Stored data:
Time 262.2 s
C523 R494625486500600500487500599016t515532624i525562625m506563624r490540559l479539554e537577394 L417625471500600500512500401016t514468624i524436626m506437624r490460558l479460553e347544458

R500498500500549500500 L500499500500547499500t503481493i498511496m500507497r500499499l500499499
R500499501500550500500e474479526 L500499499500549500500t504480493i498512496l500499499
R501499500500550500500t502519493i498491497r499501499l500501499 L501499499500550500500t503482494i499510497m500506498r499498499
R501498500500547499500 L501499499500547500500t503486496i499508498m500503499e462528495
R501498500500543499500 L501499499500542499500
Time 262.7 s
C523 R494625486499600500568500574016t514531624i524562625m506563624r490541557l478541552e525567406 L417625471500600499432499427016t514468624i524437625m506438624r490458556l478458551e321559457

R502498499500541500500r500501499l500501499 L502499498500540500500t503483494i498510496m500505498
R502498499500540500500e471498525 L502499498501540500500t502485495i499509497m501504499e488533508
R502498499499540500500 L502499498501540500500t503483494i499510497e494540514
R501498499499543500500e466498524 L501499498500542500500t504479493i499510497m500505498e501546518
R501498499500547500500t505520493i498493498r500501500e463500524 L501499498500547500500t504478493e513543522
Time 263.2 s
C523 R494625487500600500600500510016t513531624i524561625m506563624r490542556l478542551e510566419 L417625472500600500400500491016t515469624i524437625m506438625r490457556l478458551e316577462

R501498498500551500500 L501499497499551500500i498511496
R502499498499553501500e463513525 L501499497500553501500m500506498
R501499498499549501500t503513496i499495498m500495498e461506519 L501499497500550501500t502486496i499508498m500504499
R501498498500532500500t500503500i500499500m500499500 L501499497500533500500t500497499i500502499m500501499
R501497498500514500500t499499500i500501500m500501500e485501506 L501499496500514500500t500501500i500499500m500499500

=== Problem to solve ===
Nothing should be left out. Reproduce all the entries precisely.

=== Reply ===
Time 262.2 s
C523 R494625486500600500487500599016t515532624i525562625m506563624r490540559l479539554e537577394 L417625471500600500512500401016t514468624i524436626m506437624r490460558l479460553e347544458

R500498500500549500500 L500499500500547499500t503481493i498511496m500507497r500499499l500499499
R500499501500550500500e474479526 L500499499500549500500t504480493i498512496l500499499
R501499500500550500500t502519493i498491497r499501499l500501499 L501499499500550500500t503482494i499510497m500506498r499498499
R501498500500547499500 L501499499500547500500t503486496i499508498m500503499e462528495
R501498500500543499500 L501499499500542499500
Time 262.7 s
C523 R494625486499600500568500574016t514531624i524562625m506563624r490541557l478541552e525567406 L417625471500600499432499427016t514468624i524437625m506438624r490458556l478458551e321559457

R502498499500541500500r500501499l500501499 L502499498500540500500t503483494i498510496m500505498
R502498499500540500500e471498525 L502499498501540500500t502485495i499509497m501504499e488533508
R502498499499540500500 L502499498501540500500t503483494i499510497e494540514
R501498499499543500500e466498524 L501499498500542500500t504479493i499510497m500505498e501546518
R501498499500547500500t505520493i498493498r500501500e463500524 L501499498500547500500t504478493e513543522
Time 263.2 s
C523 R494625487500600500600500510016t513531624i524561625m506563624r490542556l478542551e510566419 L417625472500600500400500491016t515469624i524437625m506438625r490457556l478458551e316577462

R501498498500551500500 L501499497499551500500i498511496
R502499498499553501500e463513525 L501499497500553501500m500506498
R501499498499549501500t503513496i499495498m500495498e461506519 L501499497500550501500t502486496i499508498m500504499
R501498498500532500500t500503500i500499500m500499500 L501499497500533500500t500497499i500502499m500501499
R501497498500514500500t499499500i500501500m500501500e485501506 L501499496500514500500t500501500i500499500m500499500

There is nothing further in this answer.